Average time for removing one list item:
1000 items
10 000 items
20 000 items
Batch
29.0ms
26.2ms
25.8ms
Object Model
97.9ms
100.1ms
101.5ms
SPLinq
144.1ms
822.3ms
2133.4ms
Some curious facts: 1. SPLinq method left one list item after removing 10 000 batch (task 08787) and three items while removing 20 000 batch (task 07550, task 12042, task 19663). Why? 2. I opened the list sometimes and I found that deleting of items took very long time in the beginning, and then it became faster and faster. I suppose the whole data context was saved after every submission. I am wondering if it would be different if I’d set ObjectTrackingEnabled to false, which is true by default. See the whole blog entry for the code I ran to compare these three ways to remove list items.

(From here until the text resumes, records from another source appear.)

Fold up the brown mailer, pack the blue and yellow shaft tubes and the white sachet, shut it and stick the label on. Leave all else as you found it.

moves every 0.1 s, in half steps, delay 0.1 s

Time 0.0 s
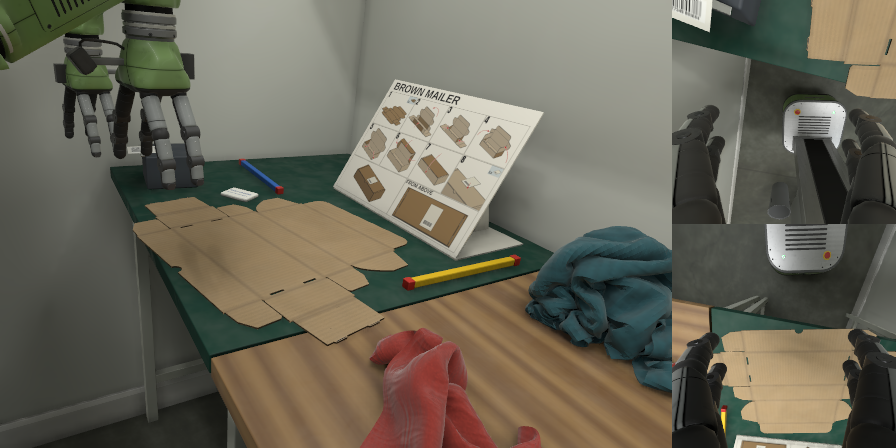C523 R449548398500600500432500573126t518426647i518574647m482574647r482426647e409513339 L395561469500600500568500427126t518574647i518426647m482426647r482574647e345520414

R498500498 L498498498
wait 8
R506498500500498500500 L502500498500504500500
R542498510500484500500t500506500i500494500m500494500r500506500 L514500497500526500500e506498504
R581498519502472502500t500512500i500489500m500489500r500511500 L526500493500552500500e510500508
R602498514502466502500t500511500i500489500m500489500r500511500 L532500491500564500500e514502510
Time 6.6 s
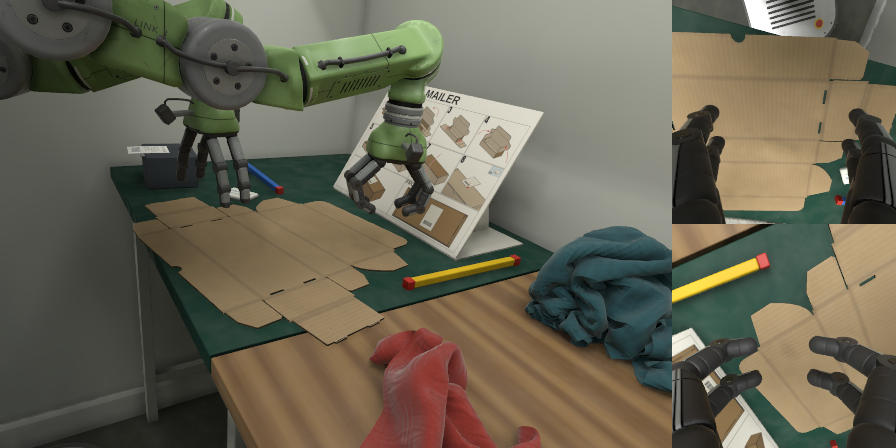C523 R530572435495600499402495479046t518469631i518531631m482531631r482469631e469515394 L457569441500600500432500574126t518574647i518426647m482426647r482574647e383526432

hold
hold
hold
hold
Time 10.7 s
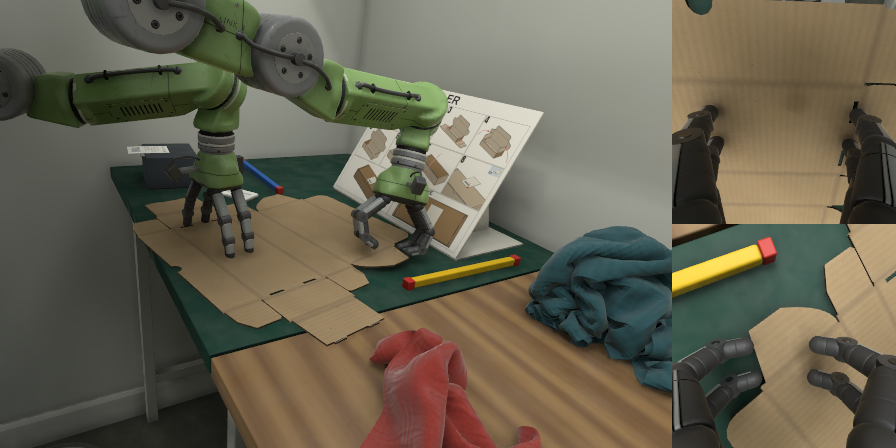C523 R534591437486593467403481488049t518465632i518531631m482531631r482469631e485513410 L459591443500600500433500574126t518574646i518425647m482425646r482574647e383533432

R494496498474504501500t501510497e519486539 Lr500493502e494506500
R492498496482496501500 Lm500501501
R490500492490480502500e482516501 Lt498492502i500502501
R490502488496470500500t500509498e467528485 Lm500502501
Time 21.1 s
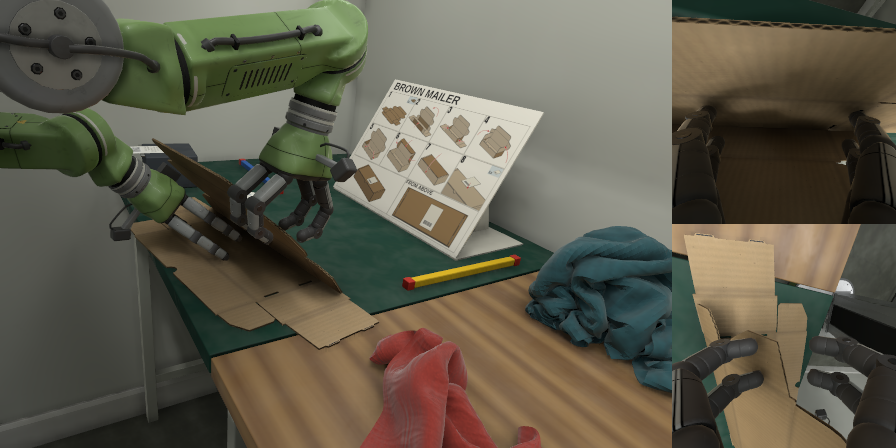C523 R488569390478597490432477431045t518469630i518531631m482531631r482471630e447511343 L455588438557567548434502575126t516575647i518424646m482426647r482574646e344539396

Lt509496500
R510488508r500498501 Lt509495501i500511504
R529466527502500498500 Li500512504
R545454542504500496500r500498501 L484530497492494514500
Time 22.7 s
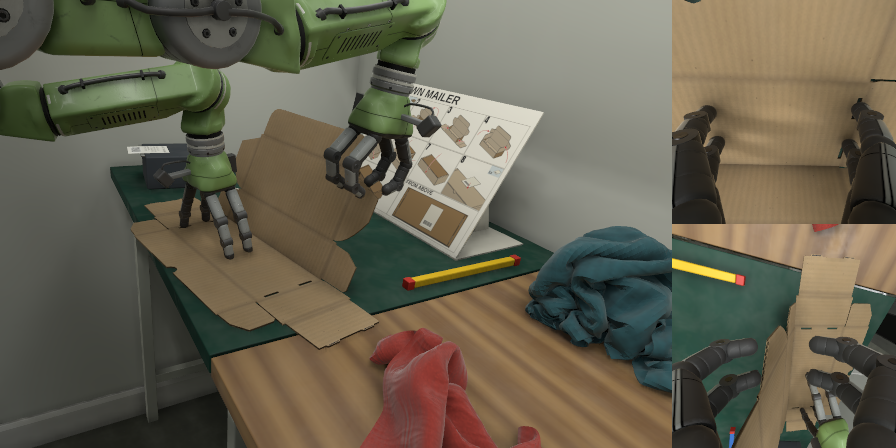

internal static void Remove1000()
{
var stopWatch = new Stopwatch();
stopWatch.Start();
//uncomment one of them
//BatchRemove();//00:00:28.95
//ObjectModelRemove();//00:01:37.86
//LinqToSPRemove(); //00:02:24.07
stopWatch.Stop();
// Get the elapsed time as a TimeSpan value.
var ts = stopWatch.Elapsed;
// Format and display the TimeSpan value.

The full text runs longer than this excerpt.